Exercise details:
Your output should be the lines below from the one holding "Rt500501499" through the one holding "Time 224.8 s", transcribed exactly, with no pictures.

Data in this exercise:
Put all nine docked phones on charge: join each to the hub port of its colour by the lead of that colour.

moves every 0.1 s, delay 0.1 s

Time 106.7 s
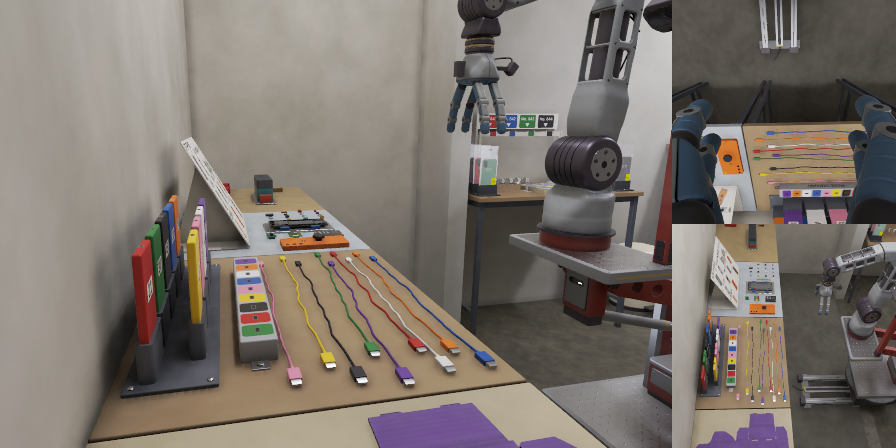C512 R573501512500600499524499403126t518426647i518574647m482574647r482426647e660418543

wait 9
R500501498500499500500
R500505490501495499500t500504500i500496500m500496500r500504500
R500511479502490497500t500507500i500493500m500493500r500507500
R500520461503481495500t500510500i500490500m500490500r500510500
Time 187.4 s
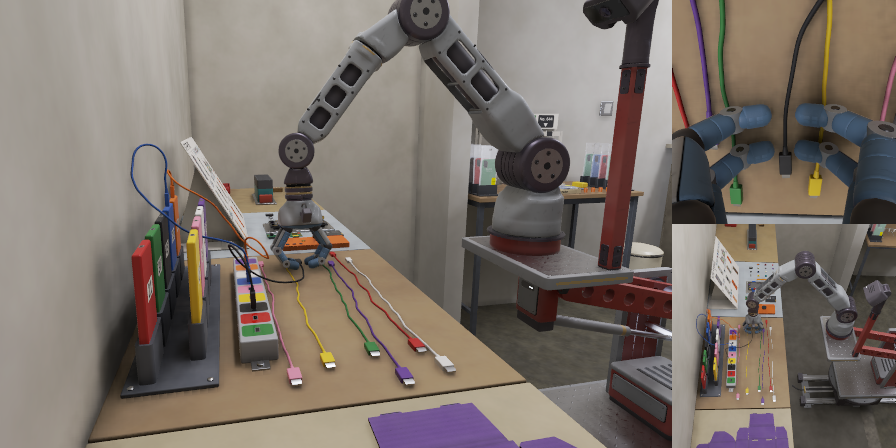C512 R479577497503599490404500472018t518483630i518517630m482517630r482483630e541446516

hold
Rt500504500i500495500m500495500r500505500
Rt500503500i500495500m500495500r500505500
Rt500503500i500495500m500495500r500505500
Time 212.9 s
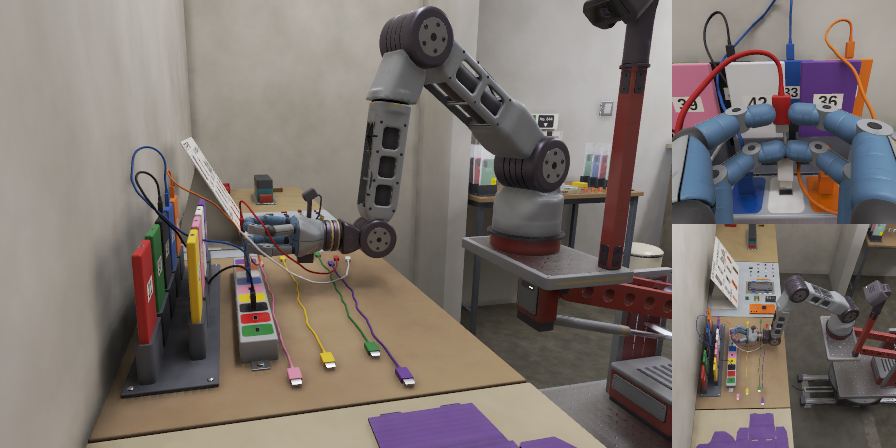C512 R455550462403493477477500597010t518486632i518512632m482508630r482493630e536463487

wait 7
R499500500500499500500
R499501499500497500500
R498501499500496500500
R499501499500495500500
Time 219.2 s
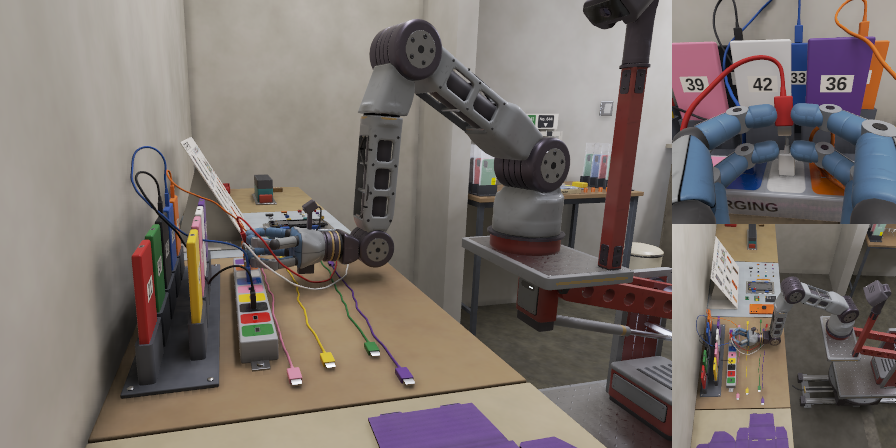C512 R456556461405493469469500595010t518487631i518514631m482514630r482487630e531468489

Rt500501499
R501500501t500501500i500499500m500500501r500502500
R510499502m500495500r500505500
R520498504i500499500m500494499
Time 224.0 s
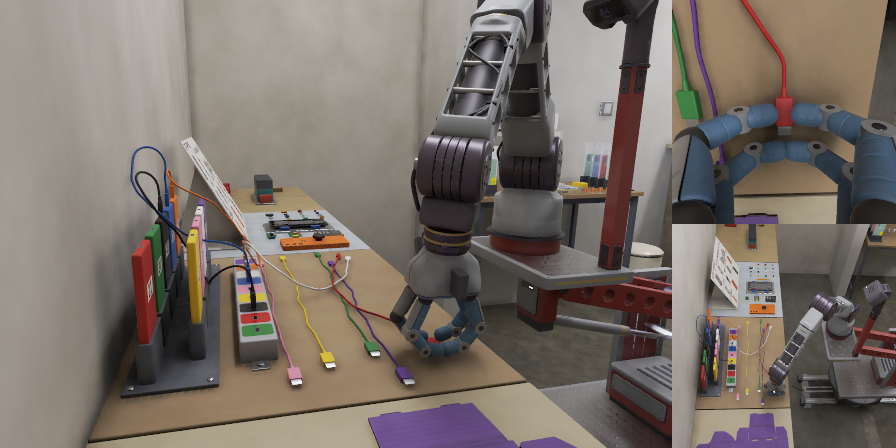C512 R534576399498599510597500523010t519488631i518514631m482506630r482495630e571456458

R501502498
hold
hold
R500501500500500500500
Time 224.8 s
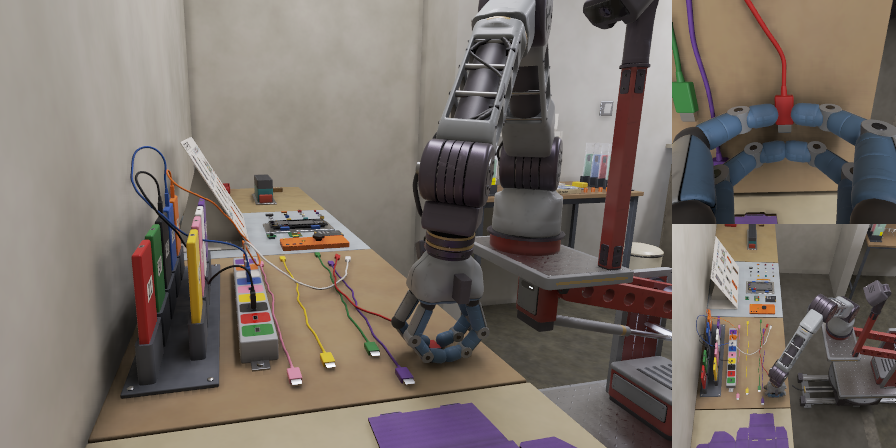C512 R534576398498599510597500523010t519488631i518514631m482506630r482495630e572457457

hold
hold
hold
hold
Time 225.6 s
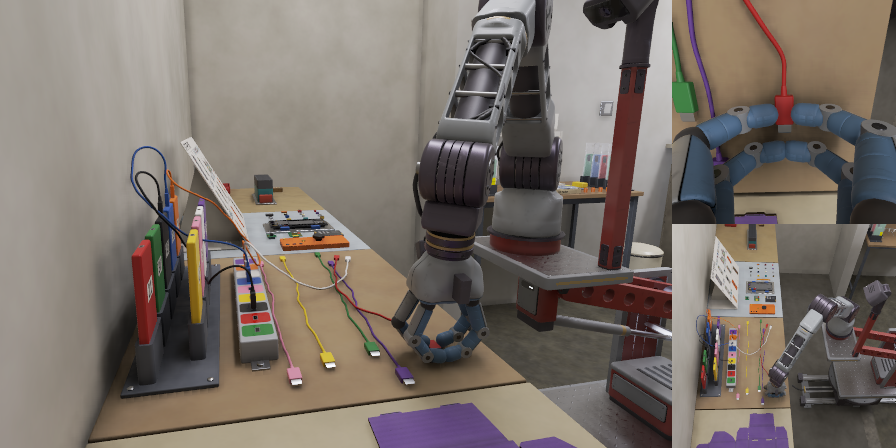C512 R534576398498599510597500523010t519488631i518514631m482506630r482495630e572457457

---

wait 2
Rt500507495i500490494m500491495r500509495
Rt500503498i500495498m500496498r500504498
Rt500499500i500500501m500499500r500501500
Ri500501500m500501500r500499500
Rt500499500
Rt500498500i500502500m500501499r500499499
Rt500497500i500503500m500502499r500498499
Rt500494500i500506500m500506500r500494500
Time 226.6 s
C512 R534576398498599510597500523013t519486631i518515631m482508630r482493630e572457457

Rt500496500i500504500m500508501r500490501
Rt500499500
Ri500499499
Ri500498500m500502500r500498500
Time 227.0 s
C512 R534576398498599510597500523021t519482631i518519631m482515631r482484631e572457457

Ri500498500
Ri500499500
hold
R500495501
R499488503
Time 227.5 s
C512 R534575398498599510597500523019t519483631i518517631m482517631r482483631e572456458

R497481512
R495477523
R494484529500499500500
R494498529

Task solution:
Rt500501499
R501500501t500501500i500499500m500500501r500502500
R510499502m500495500r500505500
R520498504i500499500m500494499
Time 224.0 s
C512 R534576399498599510597500523010t519488631i518514631m482506630r482495630e571456458

R501502498
hold
hold
R500501500500500500500
Time 224.8 s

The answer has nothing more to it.